”everything human must have in it both joy and sorrow; the only matter of interest is the manner in which the two things are balanced or divided.”
— g.k. chesterton
when i get grumpy, i get very grumpy.
today it was sort of a slow, afternoon-long process. probably didn’t help that my lunch was a strawberry and a tablespoon of peanut butter — and that was because i knew i had to eat something.
i begin to understand (a little) why depression is so hard to recover from. once you get in that current of emotion (or nonemotion) you go down and down and down … and don’t feel like fighting it. you wish everyone would stop talking and being so … energetic … and just let you alone, in the quiet, with your mind. only then your mind does all the talking and it doesn’t always say nice things to you about you or anyone else.
i second-guess myself a lot. i did it most of the afternoon, i think. while being grumpy.
it didn’t help.
eventually things got better, through a combination of eating dinner, throwing things away, praying something like “hi God, i need help,” and watching a william powell and myrna loy movie.

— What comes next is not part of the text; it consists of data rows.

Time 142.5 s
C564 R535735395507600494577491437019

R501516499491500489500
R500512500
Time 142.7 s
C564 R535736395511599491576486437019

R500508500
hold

maybe my little introvert just had too much excitement this week.
maybe i was preoccupied with how to finally get right something i’ve been doing wrong.
i need to learn how to not be selfish. life isn’t about me.
i think i understand now what marita littauer means when she says phlegmatic personalities want to be valued just for who they are as a person and not for anything they do or don’t do. let’s forget my accomplishments and my failures. just love me because i’m alive — please?
anyway. this has not been a bad day. it just had more blue moments than usual.